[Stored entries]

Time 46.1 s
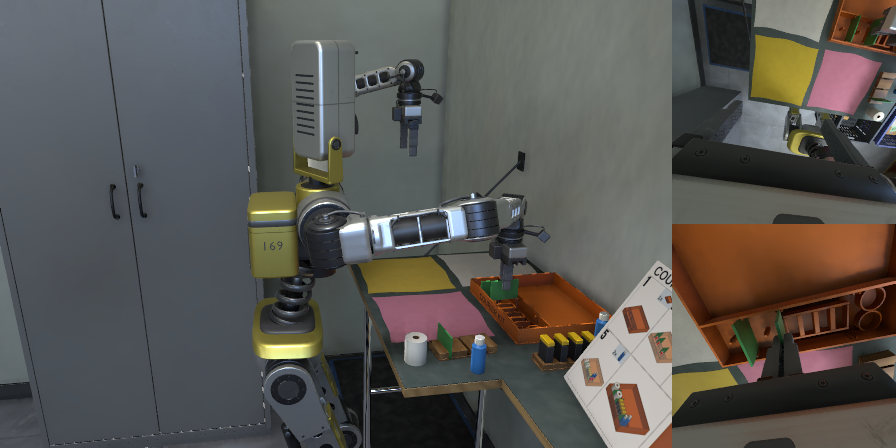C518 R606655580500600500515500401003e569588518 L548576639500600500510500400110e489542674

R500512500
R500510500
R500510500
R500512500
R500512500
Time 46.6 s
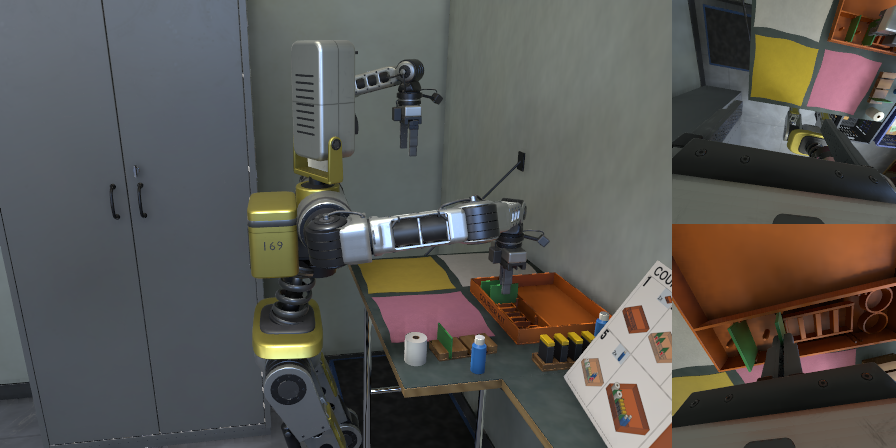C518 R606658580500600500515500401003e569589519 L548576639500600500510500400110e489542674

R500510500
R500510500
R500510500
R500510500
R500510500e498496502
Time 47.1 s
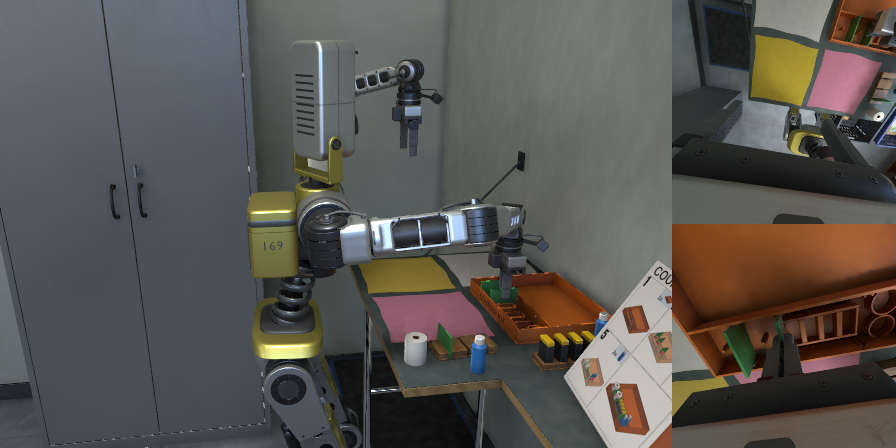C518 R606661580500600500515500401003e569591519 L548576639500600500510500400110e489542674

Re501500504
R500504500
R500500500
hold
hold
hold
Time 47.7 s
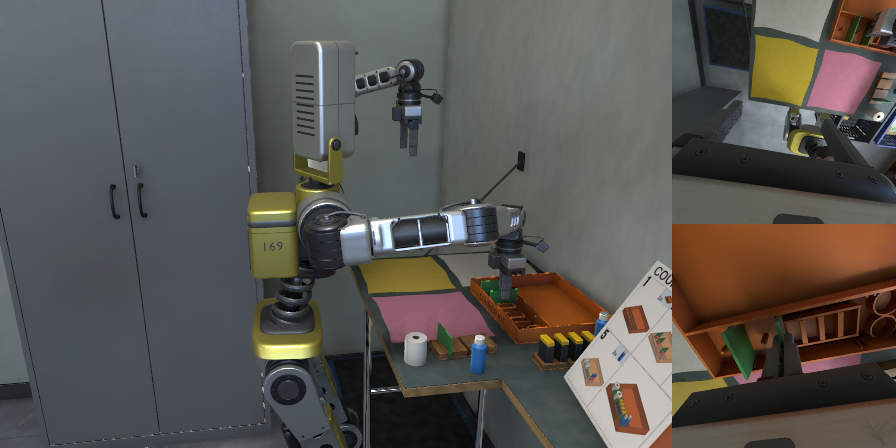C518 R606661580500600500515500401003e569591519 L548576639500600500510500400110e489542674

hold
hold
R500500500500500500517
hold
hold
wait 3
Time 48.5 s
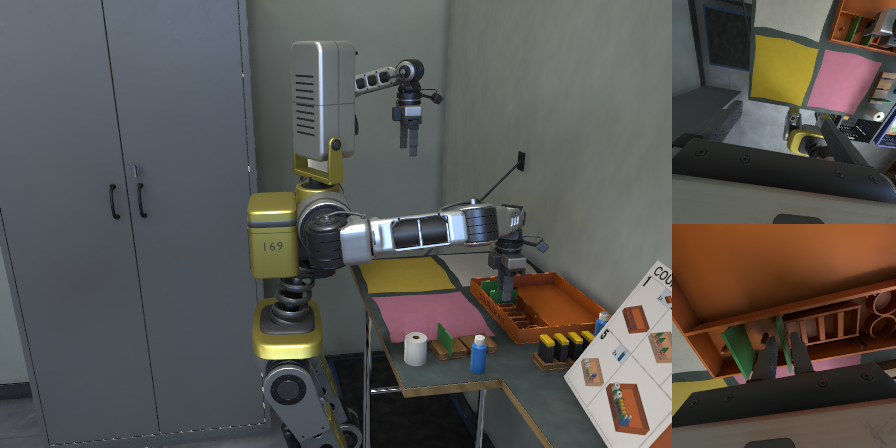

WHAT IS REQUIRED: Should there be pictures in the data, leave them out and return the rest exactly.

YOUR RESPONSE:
Time 46.1 s
C518 R606655580500600500515500401003e569588518 L548576639500600500510500400110e489542674

R500512500
R500510500
R500510500
R500512500
R500512500
Time 46.6 s
C518 R606658580500600500515500401003e569589519 L548576639500600500510500400110e489542674

R500510500
R500510500
R500510500
R500510500
R500510500e498496502
Time 47.1 s
C518 R606661580500600500515500401003e569591519 L548576639500600500510500400110e489542674

Re501500504
R500504500
R500500500
hold
hold
hold
Time 47.7 s
C518 R606661580500600500515500401003e569591519 L548576639500600500510500400110e489542674

hold
hold
R500500500500500500517
hold
hold
wait 3
Time 48.5 s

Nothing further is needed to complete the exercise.